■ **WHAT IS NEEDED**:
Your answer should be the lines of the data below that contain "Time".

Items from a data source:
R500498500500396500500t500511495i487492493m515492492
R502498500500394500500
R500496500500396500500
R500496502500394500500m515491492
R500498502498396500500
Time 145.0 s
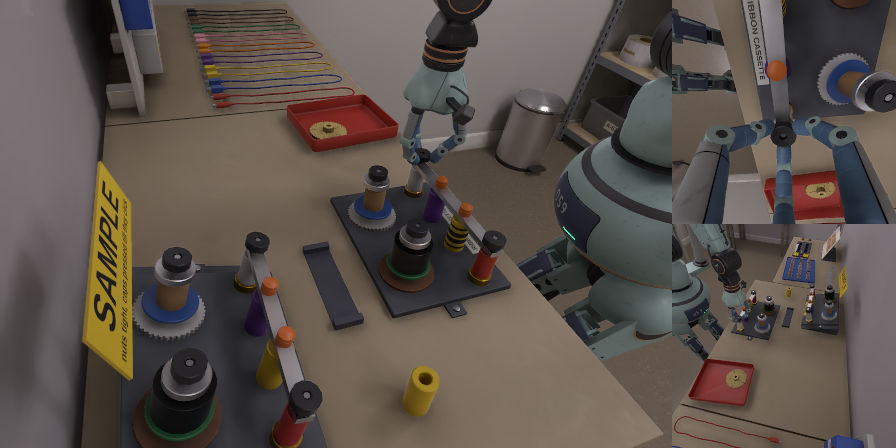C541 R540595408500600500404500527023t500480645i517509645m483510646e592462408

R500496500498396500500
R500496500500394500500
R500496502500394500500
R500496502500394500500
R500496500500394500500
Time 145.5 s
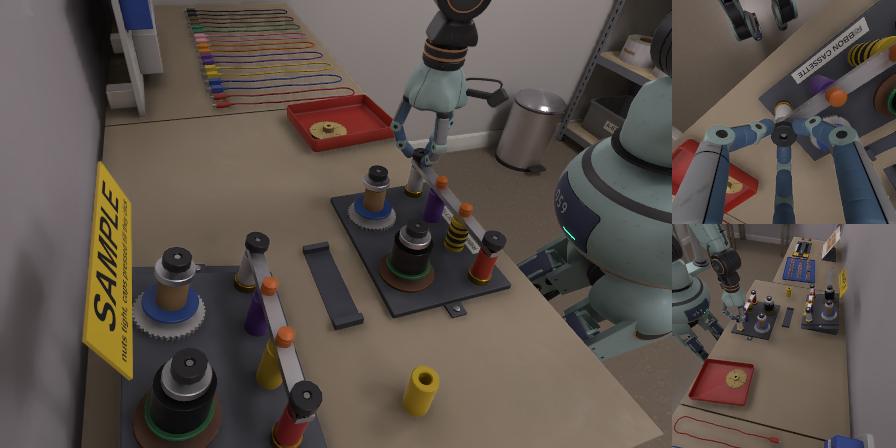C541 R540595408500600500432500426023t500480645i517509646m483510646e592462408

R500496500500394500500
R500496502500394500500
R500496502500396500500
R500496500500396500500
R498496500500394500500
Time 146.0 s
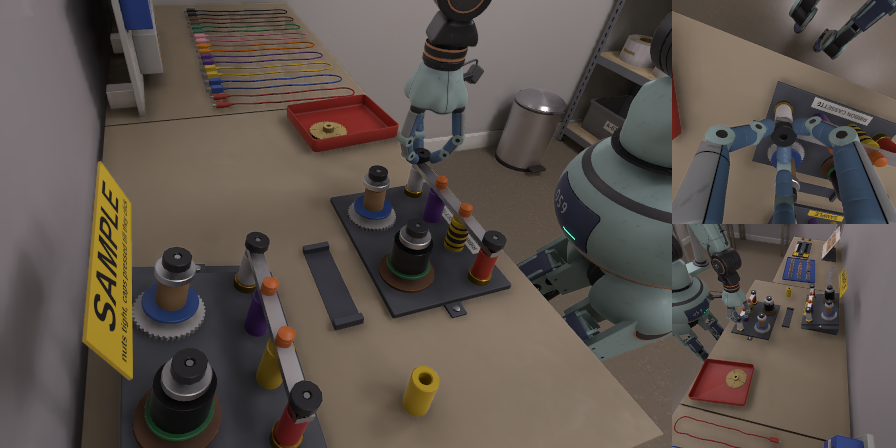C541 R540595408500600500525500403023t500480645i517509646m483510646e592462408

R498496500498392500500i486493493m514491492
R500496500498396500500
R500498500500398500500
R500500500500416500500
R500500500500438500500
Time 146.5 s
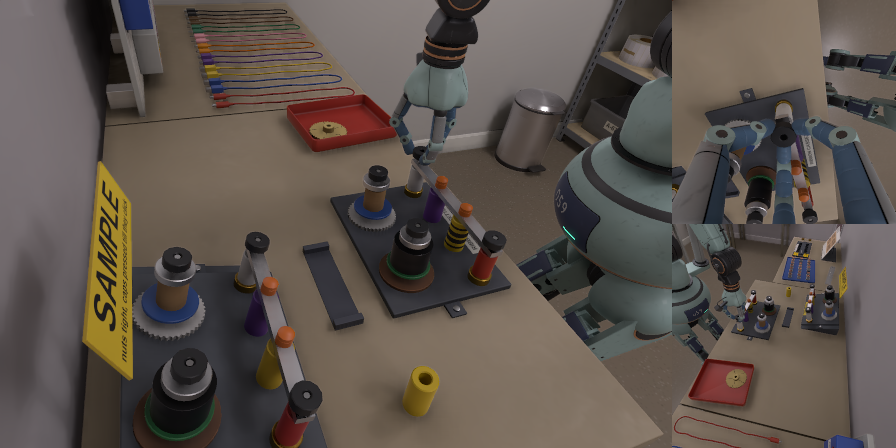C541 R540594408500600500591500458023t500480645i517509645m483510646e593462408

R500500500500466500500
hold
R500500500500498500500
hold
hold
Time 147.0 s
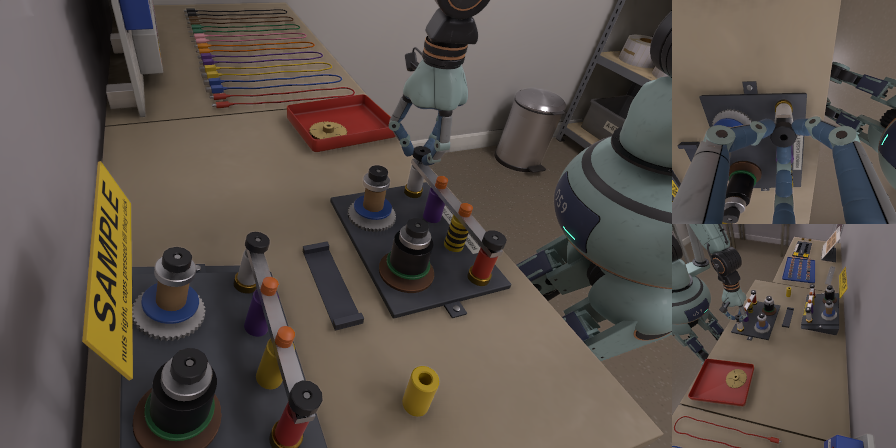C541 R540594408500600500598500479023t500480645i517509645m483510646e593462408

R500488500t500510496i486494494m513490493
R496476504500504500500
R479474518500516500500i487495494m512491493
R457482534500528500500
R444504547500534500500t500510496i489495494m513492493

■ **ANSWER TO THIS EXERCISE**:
Time 145.0 s
Time 145.5 s
Time 146.0 s
Time 146.5 s
Time 147.0 s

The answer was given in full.